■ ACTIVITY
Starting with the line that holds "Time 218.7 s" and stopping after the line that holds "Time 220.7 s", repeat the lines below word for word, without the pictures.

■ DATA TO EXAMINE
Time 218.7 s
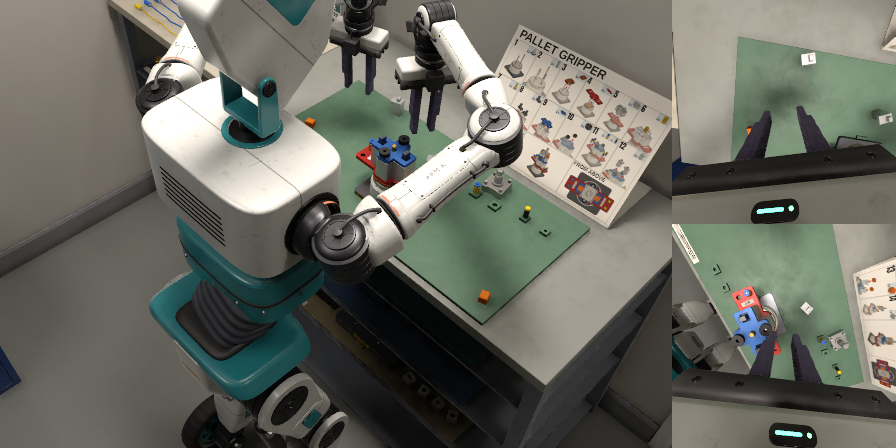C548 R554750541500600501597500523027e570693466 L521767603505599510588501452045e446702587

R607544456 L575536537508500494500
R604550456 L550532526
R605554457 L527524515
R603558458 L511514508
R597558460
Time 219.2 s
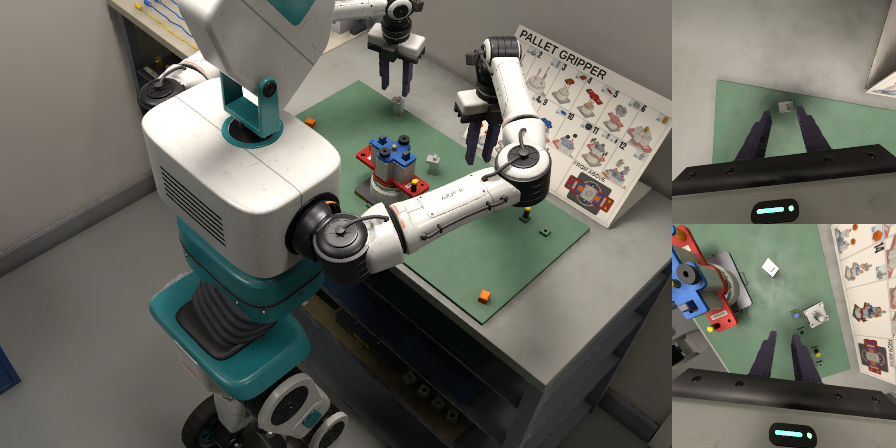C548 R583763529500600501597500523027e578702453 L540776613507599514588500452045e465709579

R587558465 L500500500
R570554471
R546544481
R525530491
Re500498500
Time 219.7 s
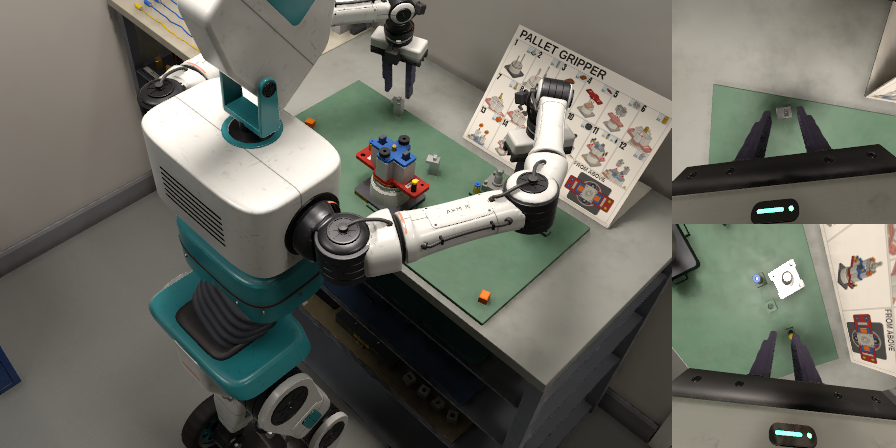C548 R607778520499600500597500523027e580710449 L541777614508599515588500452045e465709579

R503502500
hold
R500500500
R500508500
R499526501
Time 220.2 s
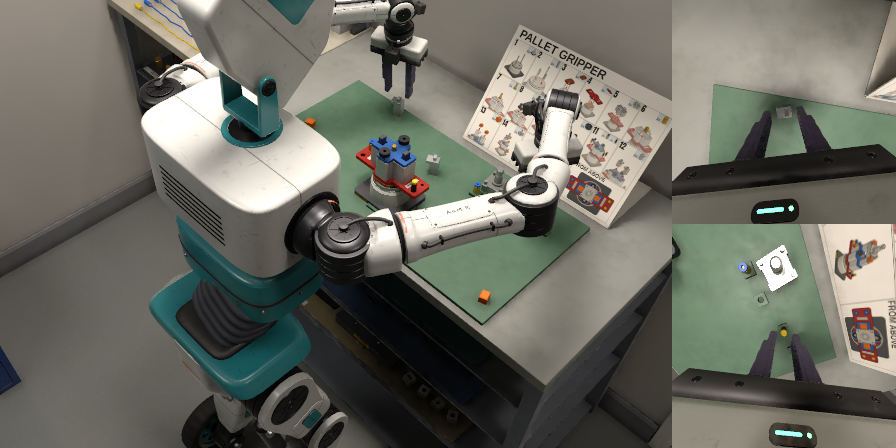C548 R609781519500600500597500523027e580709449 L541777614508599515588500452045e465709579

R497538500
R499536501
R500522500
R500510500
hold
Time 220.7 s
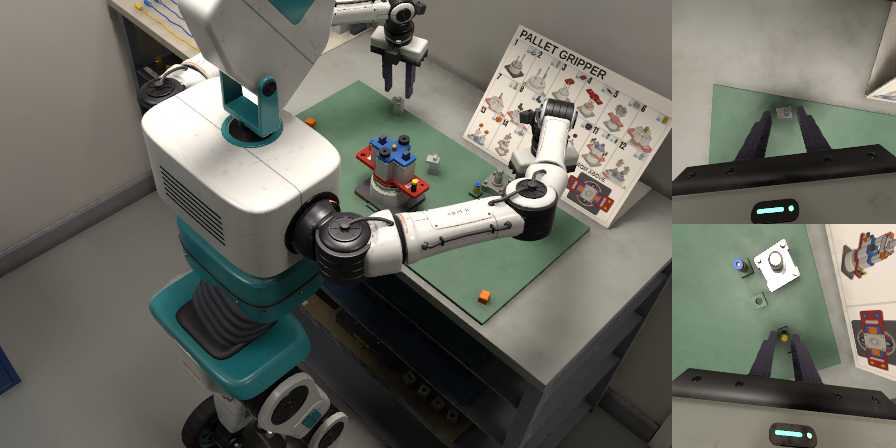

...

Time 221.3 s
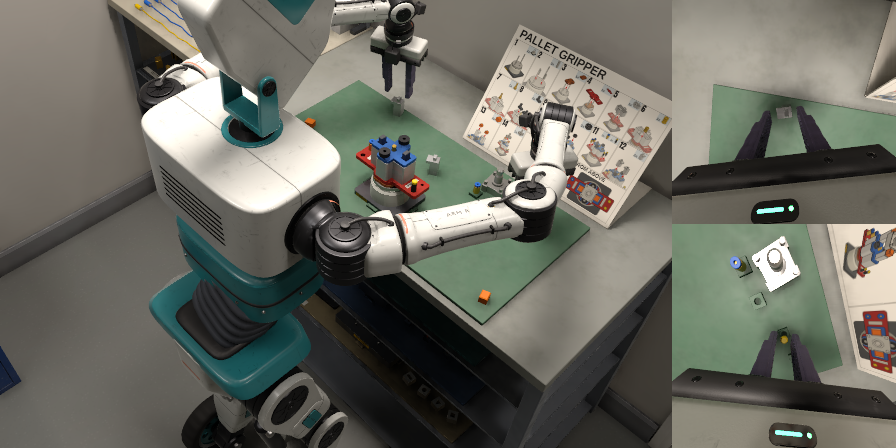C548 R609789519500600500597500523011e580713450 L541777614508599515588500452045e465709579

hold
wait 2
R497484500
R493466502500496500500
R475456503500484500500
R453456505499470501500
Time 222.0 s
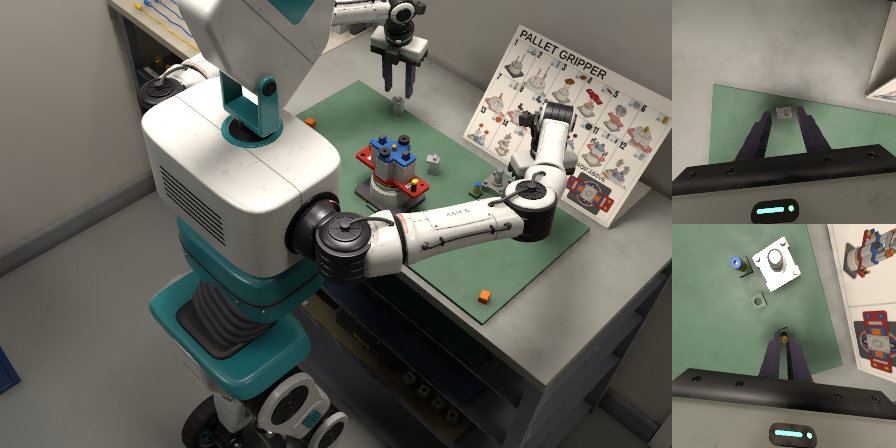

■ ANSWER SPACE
Time 218.7 s
C548 R554750541500600501597500523027e570693466 L521767603505599510588501452045e446702587

R607544456 L575536537508500494500
R604550456 L550532526
R605554457 L527524515
R603558458 L511514508
R597558460
Time 219.2 s
C548 R583763529500600501597500523027e578702453 L540776613507599514588500452045e465709579

R587558465 L500500500
R570554471
R546544481
R525530491
Re500498500
Time 219.7 s
C548 R607778520499600500597500523027e580710449 L541777614508599515588500452045e465709579

R503502500
hold
R500500500
R500508500
R499526501
Time 220.2 s
C548 R609781519500600500597500523027e580709449 L541777614508599515588500452045e465709579

R497538500
R499536501
R500522500
R500510500
hold
Time 220.7 s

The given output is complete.